I can't stop myself from glancing at her occasionally while she eats her pizza and watches some random TV show that Zard apparently finds hilarious with us. She smiles every once in a while, but when I actually watch, her eyes are on my younger brother, not the TV. She is just as soft for him as he is hard for her. And I know we’re all struggling with our attraction to her.
We’re all fucked.
Some part of me wonders if Rumple knew this would happen. Had he been able to foresee that we would need her? That she would tame each of us in ways I hadn't predicted? I knew his magic was more than ours, in so many ways, but had foresight been one of those closely guarded skills that made him so mysterious, even to his sons?

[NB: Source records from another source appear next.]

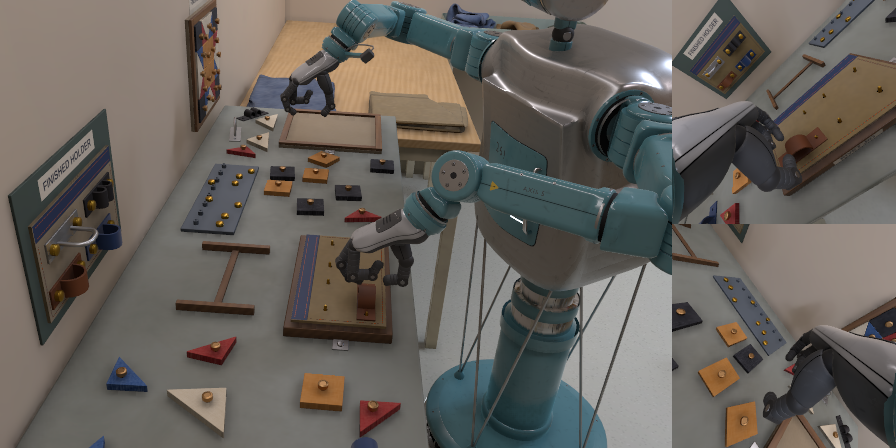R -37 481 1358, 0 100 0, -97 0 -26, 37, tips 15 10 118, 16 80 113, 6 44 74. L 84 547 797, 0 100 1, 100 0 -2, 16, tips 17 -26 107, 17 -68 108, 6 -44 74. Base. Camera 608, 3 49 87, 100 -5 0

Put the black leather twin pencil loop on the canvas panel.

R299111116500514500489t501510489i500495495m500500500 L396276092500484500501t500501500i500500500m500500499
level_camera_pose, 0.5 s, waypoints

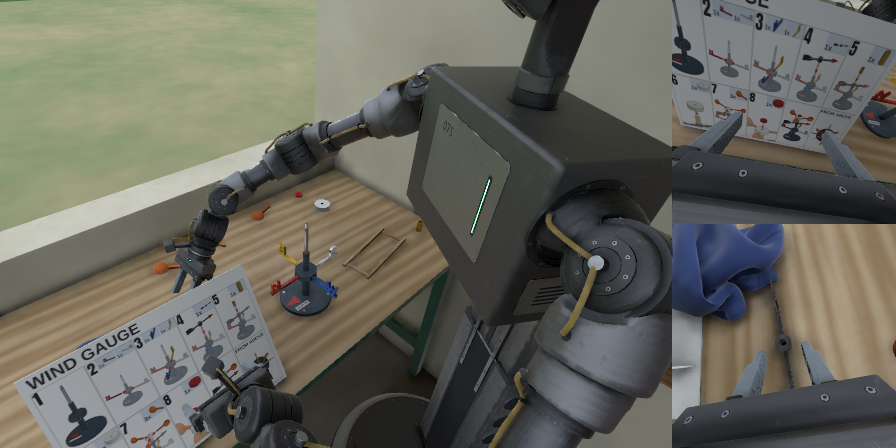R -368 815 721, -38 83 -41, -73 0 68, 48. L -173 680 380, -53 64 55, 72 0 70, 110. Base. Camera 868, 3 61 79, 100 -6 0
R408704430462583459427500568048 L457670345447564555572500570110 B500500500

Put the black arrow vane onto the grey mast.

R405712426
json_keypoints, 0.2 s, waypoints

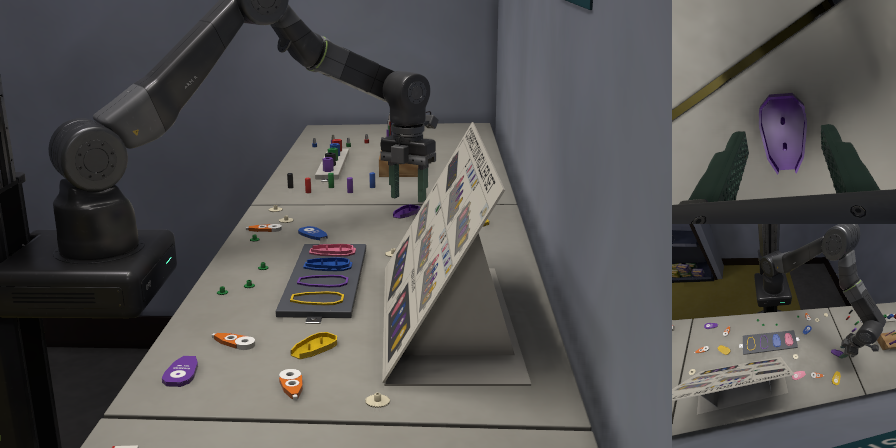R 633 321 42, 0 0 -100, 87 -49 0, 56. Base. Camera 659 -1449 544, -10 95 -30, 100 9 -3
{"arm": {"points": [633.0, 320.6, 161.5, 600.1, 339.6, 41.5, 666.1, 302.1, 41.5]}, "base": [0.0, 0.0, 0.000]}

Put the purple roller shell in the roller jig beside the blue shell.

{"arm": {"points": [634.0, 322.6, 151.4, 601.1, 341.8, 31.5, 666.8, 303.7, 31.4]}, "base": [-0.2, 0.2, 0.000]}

I push the thought away, something I seem to be doing a lot recently, but I hate thinking about that monster and he's been on my mind more than ever
since we brought Alexis home. I tried refusing to think of this place as our home, but it wasn't worth it. This was where we had grown up. Sterling City. This store. All of it was home. It had taken Alexis's arrival for me to realize that. Now I just have to accept it.
When Alexis excuses herself and goes to bed for the night I realize how long the four of us have been sitting there, just being with each other. I'd been too lost in my own thoughts to pay attention to time. Now that she’s out of the room I feel like I can take a deeper breath, as though when she'd been in here with us she’d taken up more than her share of oxygen.
I know it's just my idiot self letting her get to me though.
"She's going to destroy us if we're not careful," Crax says as he takes a swig from a bottle of beer that I hadn't even noticed him get.
I am off my game to say the least, so I just mumble my agreement. My mind slips back to the talk Zard had with me in the car as I look at my older brother. I had idolized him as a kid, wanted what he had, and when he left I was happy at first since I thought it would mean that I got more of our father's attention, and I was right, just not in the way I wanted.
A shudder rippled through me at the memory of my first beating. It was the day after Crax had called to say he wasn't coming home, that he was going to be a college student. At first Rumple had been calm, seemed to accept the news with grace. Little did I know the storm was brewing inside him. The rain of fists and slaps and kicks came later.
He apologized to me after the first time. I think seeing the bruises and cuts on his son's face had surprised him. It happened again though, and again and again, until I lost track of how often he unleashed his anger on me. He learned to only mark me where my clothes would hide it and moved on from using his hands and feet to using his belt or whatever was within easy reach.
Just the thought of Alexis seeing some of the scars covering my body made me want to walk out of the room and never come back. I don't though. Instead, I say, "I'm sorry."
Crax and Zard both turn to look at me.
"What?" Crax asks while Zard nods me on, clearly knowing where I'm going before I do.